Takipde Kalın!
Günlük gelişmeleri takip edebilmek için habertürk uygulamasını indirin
Gündem Ekonomi Dünya Spor Magazin Kadın Sağlık Yazılar Teknoloji Gastro Video Keşfet

Pınar Gültekin adında gencecik bir kadın, hasta ruhlu bir eski sevgilinin en ürpertici korku filmlerinde eşine zor rastlanacak türden işkenceleriyle öldürüldü.

Diyecek çok şey var.

Bir yandan da diyecek hiçbir şey yok.

Zira yine oluyor, yine yaşanıyor… Kadınların katledilme döngüsü sürüp gidiyor.

İsyan ediyoruz ama ne fayda?

Pınar’ın hayatını alan psikopatı yakalamakla iş bitmiyor…

Ortaya dökülen sosyal medya mesajlarından gördüğümüz kadarıyla bu hasta ruh kendine Pınar’ın sahibi, ahlak bekçisi gibi bir konum biçmiş.

Ama yine aynı mesajlardan anlıyoruz ki cinayeti tek başına işlemiş olsa da Pınar’ı adım adım ölüme götüren süreç tek başına bir kafanın ürünü değil.

‘Erkeklik’ kamuflajı ile kadınlar üzerinde ahlak bekçiliği yapmayı kendine hak gören çok yaygın bir zihniyetin şiddet ve suça eğilimli bir bünyedeki etkisi işte böyle bir vahşet oluyor.

Bu zihniyetin belli bir dünya görüşü yok, her siyasi görüşte, her çevrede bu bakışa sahip erkekler var.
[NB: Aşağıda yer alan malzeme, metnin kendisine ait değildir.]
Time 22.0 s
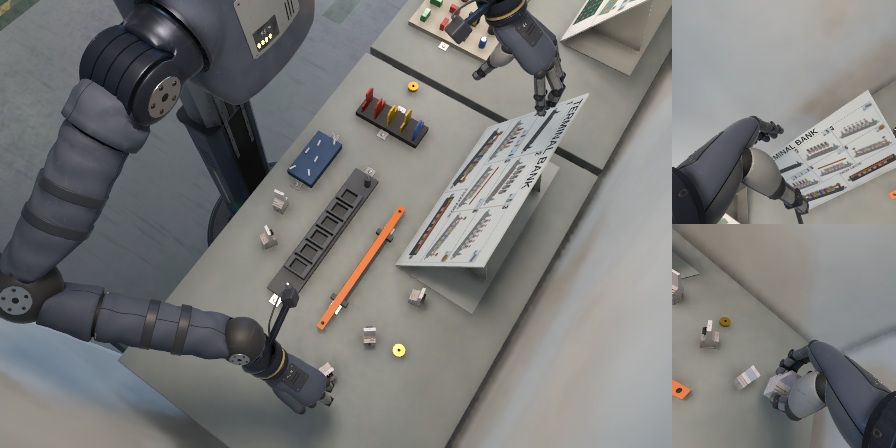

Hem de sayıca öyle çoklar ki…

Pınar’ın katili tek bir kişi değil.

Gencecik kadını öldüren, gömen manyağı sosyal medya üzerinden gaza getirenler de bu cinayetin apaçık bir parçası!

Onların da adalet önünde hesap vermesi gerekiyor.
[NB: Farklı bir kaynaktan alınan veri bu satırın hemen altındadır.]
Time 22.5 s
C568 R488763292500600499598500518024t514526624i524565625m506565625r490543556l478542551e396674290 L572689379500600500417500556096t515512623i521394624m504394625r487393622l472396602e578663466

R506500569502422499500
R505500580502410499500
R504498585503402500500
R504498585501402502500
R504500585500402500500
Sevgili kadın okurlarım, bu yılın sadece ilk 6 ayında 150 kadının yaşamını hep aynı zihniyetin enfekte ettiği manyaklar ellerinden aldı.
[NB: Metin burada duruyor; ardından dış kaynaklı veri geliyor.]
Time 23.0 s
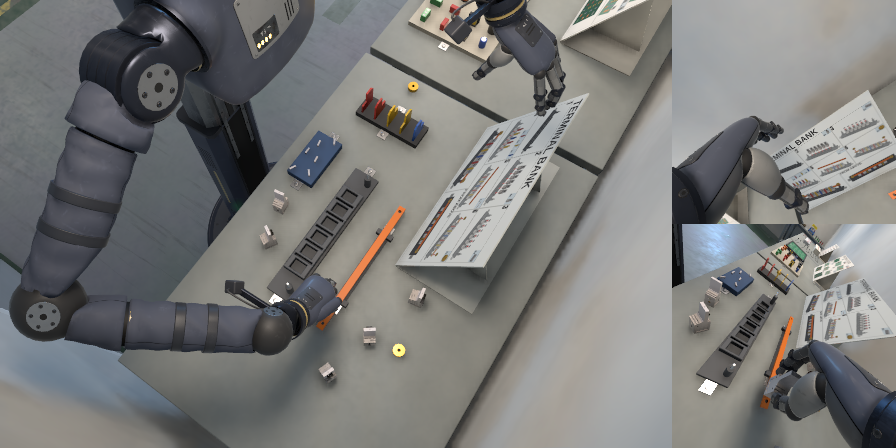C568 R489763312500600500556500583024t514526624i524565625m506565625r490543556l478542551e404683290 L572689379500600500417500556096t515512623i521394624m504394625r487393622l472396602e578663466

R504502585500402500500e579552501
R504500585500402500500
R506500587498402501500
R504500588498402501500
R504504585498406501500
Pazartesi yazdığım gibi, bu ülkenin en büyük sorunu kadına bakış. Bu çarpık bakış her türlü şiddete ve vahşete zemin hazırlıyor.

Tam da şimdi, böyle bir ortamda biz kadınlar tüm farklılıklarımızı bir kenara bırakıp İstanbul Sözleşmesi’ne ve bu sözleşmenin akabinde elde ettiklerimize 10 elle sarılmalıyız!

Kazanımlarımıza sonuna kadar sahip çıkmalıyız.

Aile, Çalışma ve Sosyal Hizmetler Bakanı Zehra Zümrüt Selçuk, Pınar Gültekin davasına bakanlık olarak müdahil olduklarını açıkladı. Hukuki sürecin sonuna kadar takipçisi olacağını söyledi. Bu çok önemli ve değerli bir çıkış.

Sayın Selçuk, sosyal medya üzerinden yardım isteyen ve kendisini tehdit eden bir şahsın ismini veren Tuğçe Çelik adlı genç kızın da çığlını duydu ve bahsettiği şahsın Emniyet tarafından gözaltına alındığını açıkladı.

Ben kadına şiddet meselesine yönelik hassasiyeti ile bilinen Bakan Hanım’ın İstanbul Sözleşmesi’nin önemi konusunda da aynı duyarlılık içinde olduğunu biliyorum.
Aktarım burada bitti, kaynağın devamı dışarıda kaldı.